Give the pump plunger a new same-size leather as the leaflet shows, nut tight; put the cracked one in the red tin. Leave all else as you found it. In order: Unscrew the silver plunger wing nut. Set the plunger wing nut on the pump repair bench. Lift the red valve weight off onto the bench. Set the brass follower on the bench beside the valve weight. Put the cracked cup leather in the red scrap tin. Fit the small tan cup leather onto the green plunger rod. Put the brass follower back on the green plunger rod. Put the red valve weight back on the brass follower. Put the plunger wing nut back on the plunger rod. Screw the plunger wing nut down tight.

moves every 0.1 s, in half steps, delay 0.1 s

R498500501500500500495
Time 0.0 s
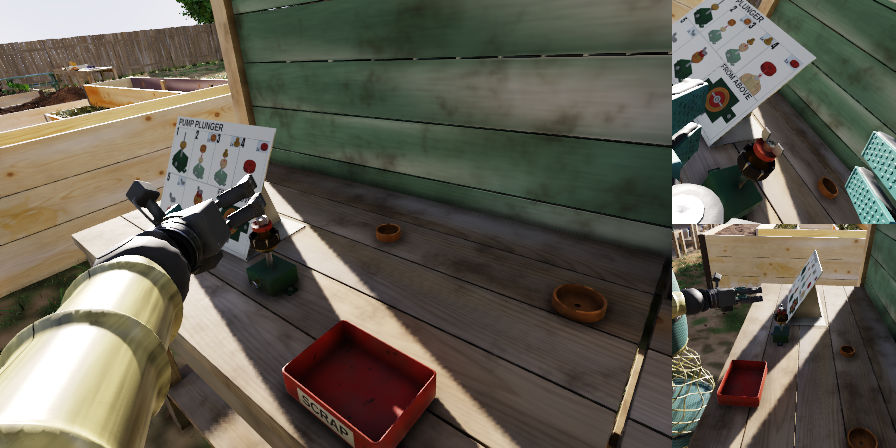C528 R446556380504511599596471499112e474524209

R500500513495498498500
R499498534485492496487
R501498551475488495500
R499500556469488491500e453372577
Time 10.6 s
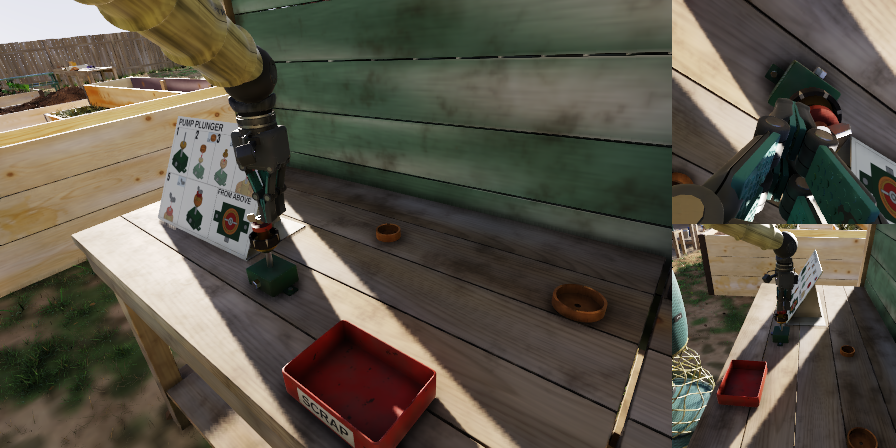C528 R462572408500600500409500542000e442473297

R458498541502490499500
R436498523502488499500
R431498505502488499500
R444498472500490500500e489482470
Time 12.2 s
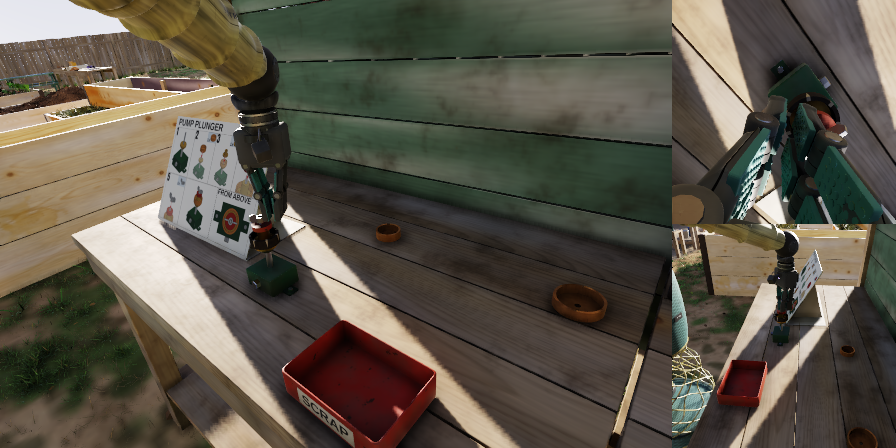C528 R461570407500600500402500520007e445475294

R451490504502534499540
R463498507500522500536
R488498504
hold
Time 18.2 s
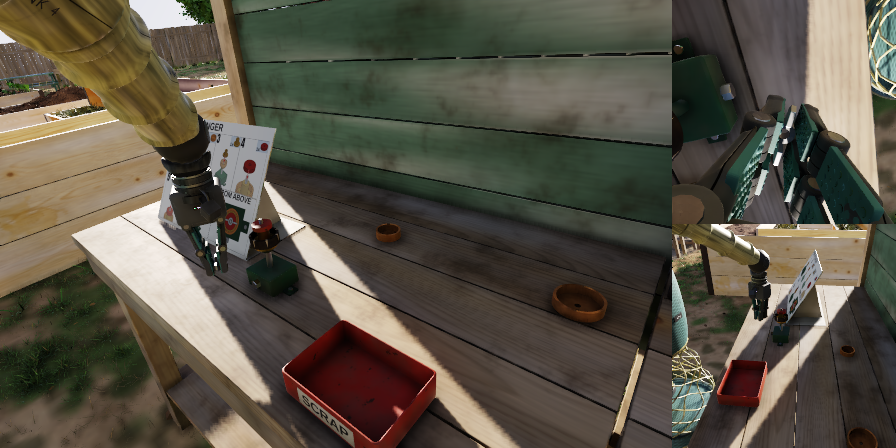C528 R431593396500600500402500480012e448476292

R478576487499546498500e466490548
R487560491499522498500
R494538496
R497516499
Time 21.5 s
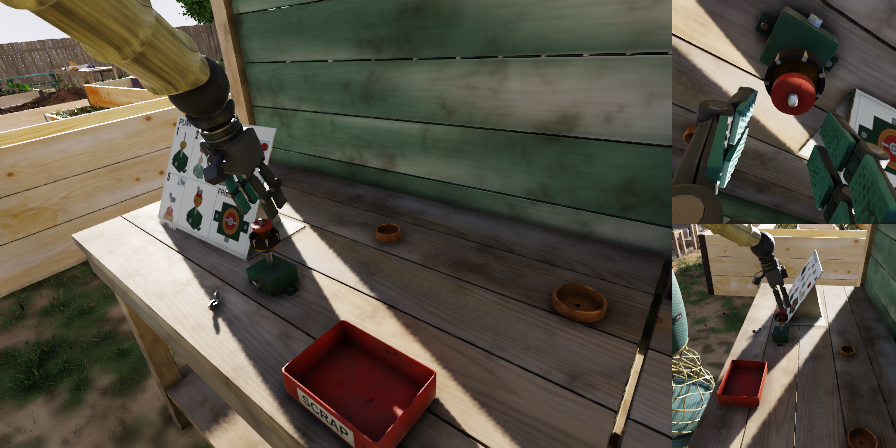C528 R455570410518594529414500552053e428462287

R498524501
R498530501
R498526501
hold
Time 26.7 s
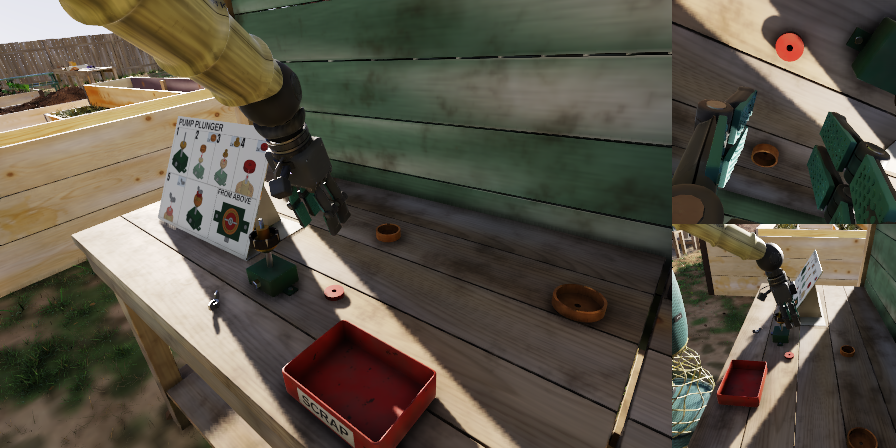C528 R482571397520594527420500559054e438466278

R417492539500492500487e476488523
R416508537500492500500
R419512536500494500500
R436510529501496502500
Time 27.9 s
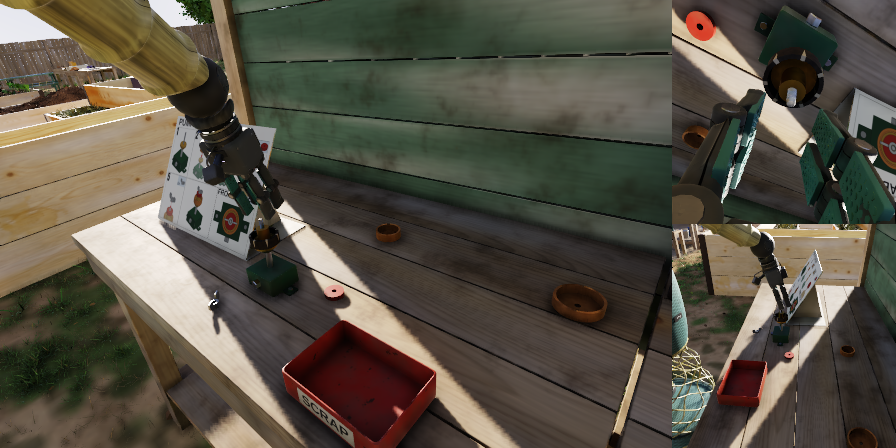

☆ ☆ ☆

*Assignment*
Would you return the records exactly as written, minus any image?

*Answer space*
Give the pump plunger a new same-size leather as the leaflet shows, nut tight; put the cracked one in the red tin. Leave all else as you found it. In order: Unscrew the silver plunger wing nut. Set the plunger wing nut on the pump repair bench. Lift the red valve weight off onto the bench. Set the brass follower on the bench beside the valve weight. Put the cracked cup leather in the red scrap tin. Fit the small tan cup leather onto the green plunger rod. Put the brass follower back on the green plunger rod. Put the red valve weight back on the brass follower. Put the plunger wing nut back on the plunger rod. Screw the plunger wing nut down tight.

moves every 0.1 s, in half steps, delay 0.1 s

R498500501500500500495
Time 0.0 s
C528 R446556380504511599596471499112e474524209

R500500513495498498500
R499498534485492496487
R501498551475488495500
R499500556469488491500e453372577
Time 10.6 s
C528 R462572408500600500409500542000e442473297

R458498541502490499500
R436498523502488499500
R431498505502488499500
R444498472500490500500e489482470
Time 12.2 s
C528 R461570407500600500402500520007e445475294

R451490504502534499540
R463498507500522500536
R488498504
hold
Time 18.2 s
C528 R431593396500600500402500480012e448476292

R478576487499546498500e466490548
R487560491499522498500
R494538496
R497516499
Time 21.5 s
C528 R455570410518594529414500552053e428462287

R498524501
R498530501
R498526501
hold
Time 26.7 s
C528 R482571397520594527420500559054e438466278

R417492539500492500487e476488523
R416508537500492500500
R419512536500494500500
R436510529501496502500
Time 27.9 s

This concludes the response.